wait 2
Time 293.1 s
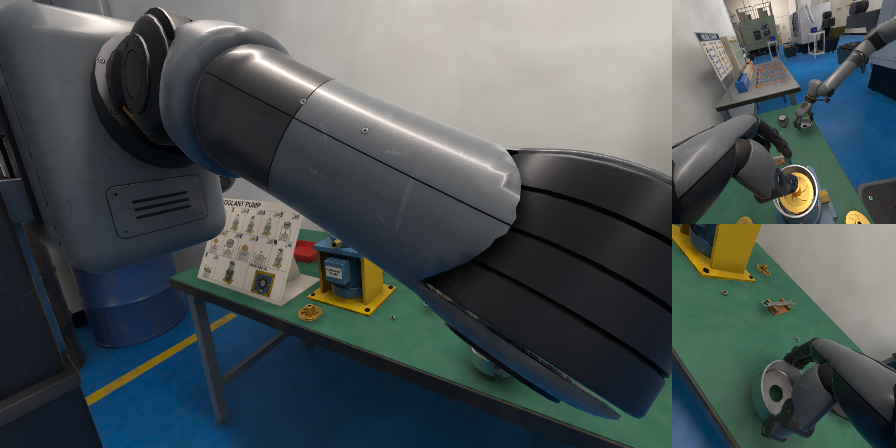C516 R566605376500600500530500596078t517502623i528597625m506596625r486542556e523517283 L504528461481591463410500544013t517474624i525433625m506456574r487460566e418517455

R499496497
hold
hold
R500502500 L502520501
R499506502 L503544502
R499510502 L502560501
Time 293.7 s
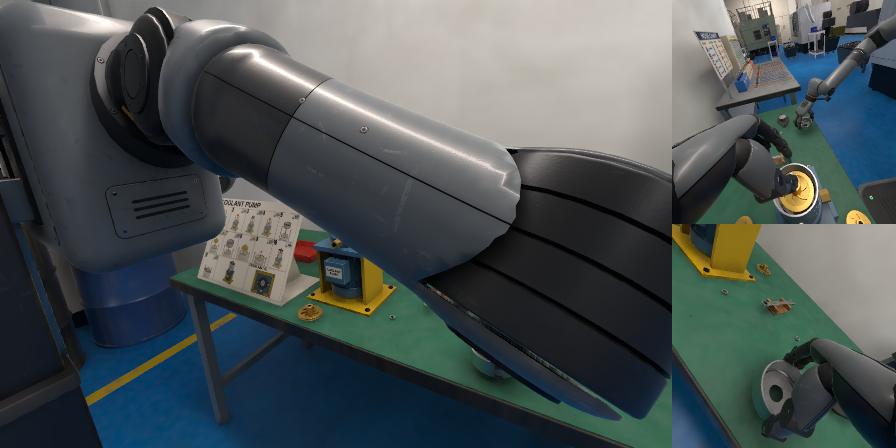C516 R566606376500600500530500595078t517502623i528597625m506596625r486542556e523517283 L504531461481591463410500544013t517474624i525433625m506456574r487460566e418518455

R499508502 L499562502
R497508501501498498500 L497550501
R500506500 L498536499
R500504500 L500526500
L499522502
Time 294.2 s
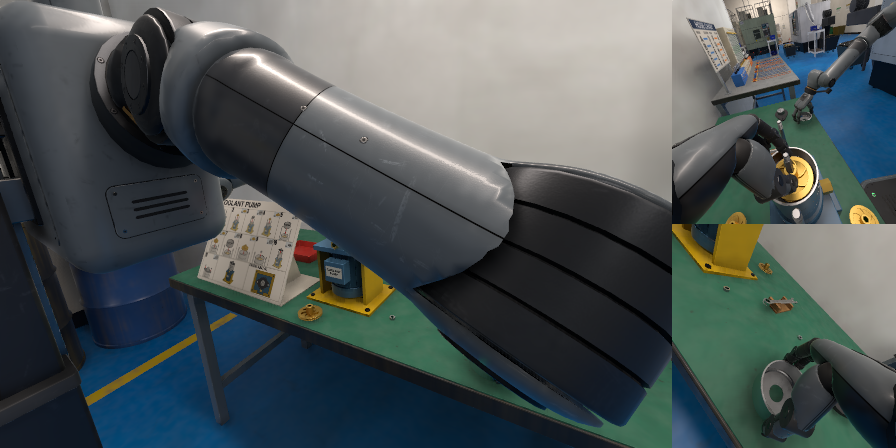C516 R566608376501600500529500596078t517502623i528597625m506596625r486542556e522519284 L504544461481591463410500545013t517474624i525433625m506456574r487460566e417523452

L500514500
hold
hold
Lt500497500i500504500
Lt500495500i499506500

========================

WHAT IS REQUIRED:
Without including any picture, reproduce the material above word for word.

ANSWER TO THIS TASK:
wait 2
Time 293.1 s
C516 R566605376500600500530500596078t517502623i528597625m506596625r486542556e523517283 L504528461481591463410500544013t517474624i525433625m506456574r487460566e418517455

R499496497
hold
hold
R500502500 L502520501
R499506502 L503544502
R499510502 L502560501
Time 293.7 s
C516 R566606376500600500530500595078t517502623i528597625m506596625r486542556e523517283 L504531461481591463410500544013t517474624i525433625m506456574r487460566e418518455

R499508502 L499562502
R497508501501498498500 L497550501
R500506500 L498536499
R500504500 L500526500
L499522502
Time 294.2 s
C516 R566608376501600500529500596078t517502623i528597625m506596625r486542556e522519284 L504544461481591463410500545013t517474624i525433625m506456574r487460566e417523452

L500514500
hold
hold
Lt500497500i500504500
Lt500495500i499506500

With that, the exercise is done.